Implementing two-factor authentication, or 2FA, in FastAPI is an essential trick to toughen up your web app’s security. It’s about throwing in an extra obstacle for the bad guys. They’d need to know your password and have something else, like a one-time code from an app on your phone. So even if someone cracks your password, they’d still need your phone to get in.
Let’s dive into how to rig up 2FA in FastAPI. We’ll need a few tools and libraries for the job. The first task is to set up your FastAPI environment with the basics and install the necessary libraries, like pyotp
for one-time passwords and qrcode
for generating QR codes.
Grab your favorite terminal and punch in:
pip install fastapi uvicorn pyotp qrcode
Once that’s done, the next step is all about generating a secret key. This key is going to be the ingredient that makes your one-time passwords. With pyotp
, whipping up a random secret key is a breeze:
import pyotp
secret_key = pyotp.random_base32()
Now, we need a place to store user stuff, including our secret key. Using Pydantic to create a user model looks something like this:
from pydantic import BaseModel
class User(BaseModel):
username: str
password: str
secret_key: str
otp_enabled: bool = False
With the secret key in hand, it’s QR code time. The QR code is what users will scan with their authenticator apps to set up their one-time passwords. It packages all the necessary info.
import qrcode
totp = pyotp.TOTP(secret_key)
uri = totp.provisioning_uri(name="[email protected]", issuer_name="Your App")
qrcode.make(uri).save("qr_code.png")
Moving on to user signup and getting 2FA running, here’s the idea. When folks sign up, generate a secret key, cook up a QR code, and stash the secret key in the user’s profile:
from fastapi import FastAPI, HTTPException, Response
from fastapi.responses import FileResponse
app = FastAPI()
@app.post("/signup")
async def signup(user: User):
# Generate secret key and QR code
secret_key = pyotp.random_base32()
totp = pyotp.TOTP(secret_key)
uri = totp.provisioning_uri(name=user.username, issuer_name="Your App")

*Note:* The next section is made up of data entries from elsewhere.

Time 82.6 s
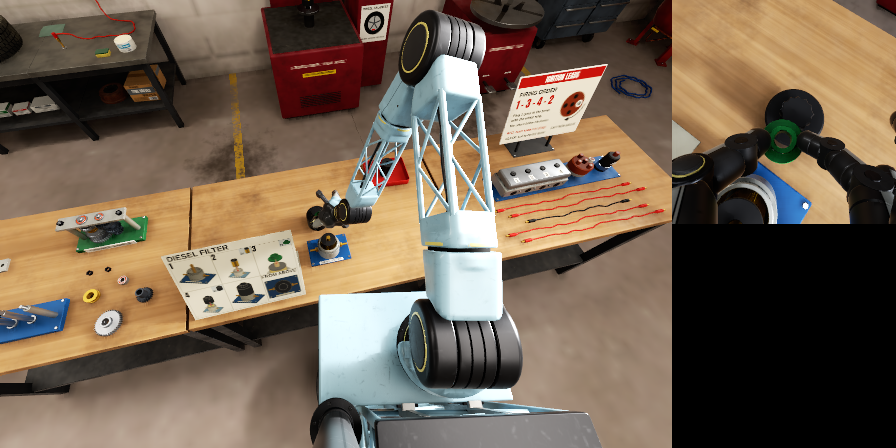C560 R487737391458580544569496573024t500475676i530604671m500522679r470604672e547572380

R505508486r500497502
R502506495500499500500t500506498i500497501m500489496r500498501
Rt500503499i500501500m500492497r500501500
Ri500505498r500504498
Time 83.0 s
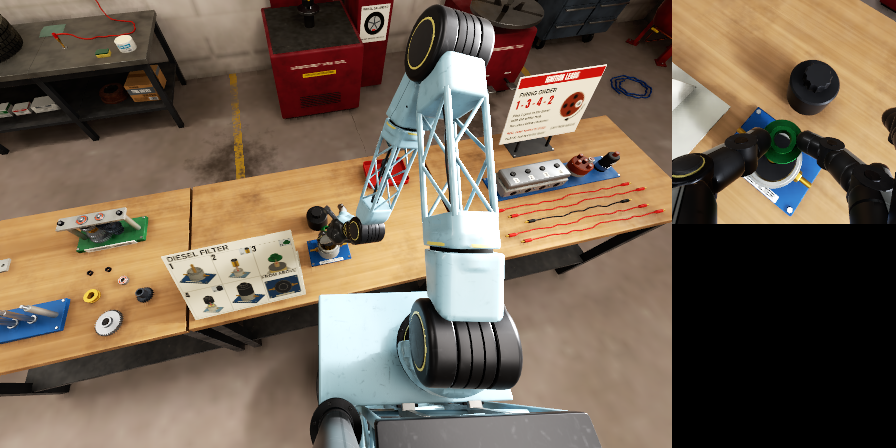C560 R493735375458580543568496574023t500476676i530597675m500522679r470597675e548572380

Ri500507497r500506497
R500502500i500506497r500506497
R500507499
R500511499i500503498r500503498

qrcode.make(uri).save("qr_code.png")
# Store the secret key in the user's profile
user.secret_key = secret_key
user.otp_enabled = True
return {"message": "User created successfully", "qr_code": "qr_code.png"}
@app.get("/qr_code")
async def get_qr_code():
return FileResponse("qr_code.png", media_type="image/png")

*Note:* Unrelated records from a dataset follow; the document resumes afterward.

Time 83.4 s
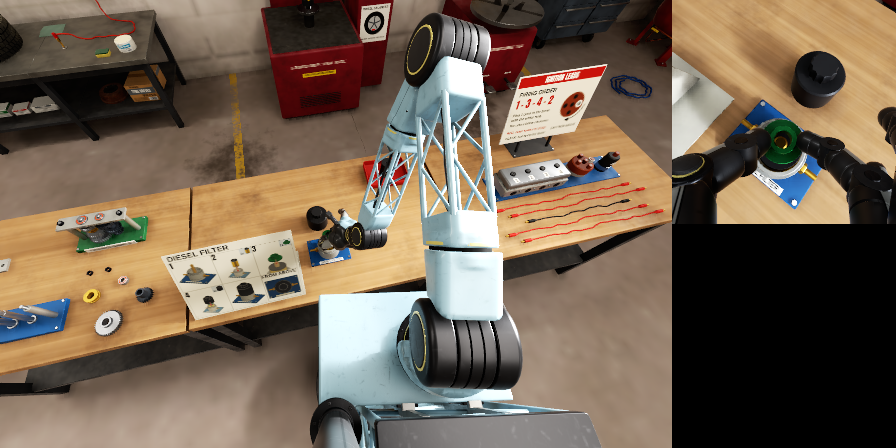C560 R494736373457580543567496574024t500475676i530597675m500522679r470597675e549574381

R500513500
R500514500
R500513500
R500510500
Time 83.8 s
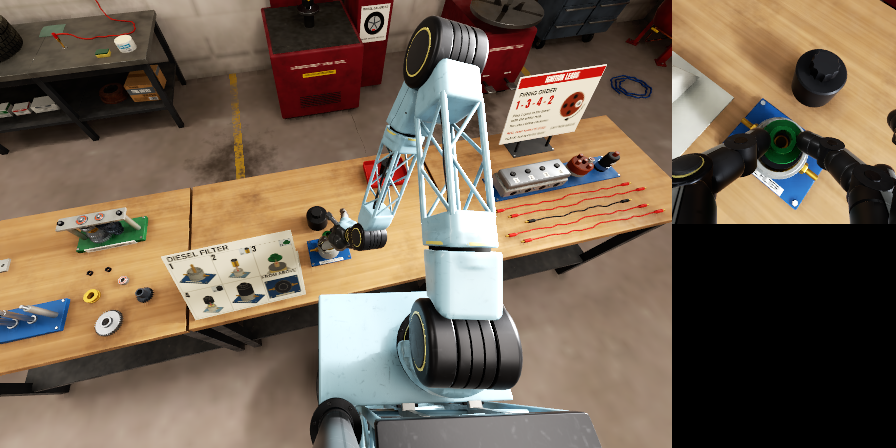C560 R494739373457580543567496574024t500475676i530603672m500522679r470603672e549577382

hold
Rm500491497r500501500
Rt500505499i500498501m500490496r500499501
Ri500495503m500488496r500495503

Next, the user needs an authenticator app, like Google Authenticator or Microsoft Authenticator, to scan the QR code. Once they have done that, their app will start generating one-time passwords for them.

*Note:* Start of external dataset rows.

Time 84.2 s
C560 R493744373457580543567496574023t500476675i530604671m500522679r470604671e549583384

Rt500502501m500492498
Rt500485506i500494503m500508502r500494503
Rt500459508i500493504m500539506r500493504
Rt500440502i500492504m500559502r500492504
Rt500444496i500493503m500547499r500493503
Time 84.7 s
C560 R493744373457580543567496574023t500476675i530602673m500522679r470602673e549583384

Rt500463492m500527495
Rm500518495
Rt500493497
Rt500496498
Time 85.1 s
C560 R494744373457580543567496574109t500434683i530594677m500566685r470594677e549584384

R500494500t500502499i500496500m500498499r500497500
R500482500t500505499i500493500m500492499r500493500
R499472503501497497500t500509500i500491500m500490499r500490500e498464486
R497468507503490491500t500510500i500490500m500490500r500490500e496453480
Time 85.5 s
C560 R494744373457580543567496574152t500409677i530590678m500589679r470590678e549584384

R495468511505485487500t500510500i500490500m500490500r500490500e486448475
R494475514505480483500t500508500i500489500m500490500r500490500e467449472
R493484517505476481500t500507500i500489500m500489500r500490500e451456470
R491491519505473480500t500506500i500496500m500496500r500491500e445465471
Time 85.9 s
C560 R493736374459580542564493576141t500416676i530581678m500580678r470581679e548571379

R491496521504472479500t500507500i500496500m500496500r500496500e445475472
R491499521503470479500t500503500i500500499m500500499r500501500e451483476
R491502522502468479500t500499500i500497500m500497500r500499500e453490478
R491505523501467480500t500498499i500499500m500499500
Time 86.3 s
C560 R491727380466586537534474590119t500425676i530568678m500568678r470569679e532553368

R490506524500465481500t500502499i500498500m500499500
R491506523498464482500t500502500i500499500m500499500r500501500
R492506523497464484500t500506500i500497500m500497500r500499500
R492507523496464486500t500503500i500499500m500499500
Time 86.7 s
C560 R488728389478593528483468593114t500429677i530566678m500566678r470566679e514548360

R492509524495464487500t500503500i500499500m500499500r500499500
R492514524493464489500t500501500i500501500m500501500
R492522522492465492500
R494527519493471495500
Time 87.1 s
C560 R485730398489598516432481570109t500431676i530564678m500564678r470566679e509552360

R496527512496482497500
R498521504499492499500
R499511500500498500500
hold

Logging in with 2FA becomes straightforward. You verify both the password and the one-time password from the authenticator app:
@app.post("/login")
async def login(username: str, password: str, otp: str):
# Verify the password
user = get_user(username)
if not user or not verify_password(password, user.password):
raise HTTPException(status_code=401, detail="Invalid username or password")
# Verify the one-time password
totp = pyotp.TOTP(user.secret_key)
if not totp.verify(otp):
raise HTTPException(status_code=401, detail="Invalid one-time password")
return {"message": "Logged in successfully"}
Users might want to toggle 2FA on and off. For that, we need a couple of extra endpoints:
@app.put("/auth/otp/enable")
async def enable_otp(user: User = Depends(get_current_user)):
user.otp_enabled = True
return {"message": "2FA enabled successfully"}
@app.put("/auth/otp/disable")
async def disable_otp(user: User = Depends(get_current_user)):
user.otp_enabled = False
return {"message": "2FA disabled successfully"}
And that’s how you go about integrating 2FA in FastAPI. This setup enhances your app’s security by making it harder for anyone with just a password to gain access. Remember, app security doesn’t stop here. Keep everything up to date, and consider adding more security measures like rate limiting and IP blocking to shield your app further. It’s all about staying one step ahead!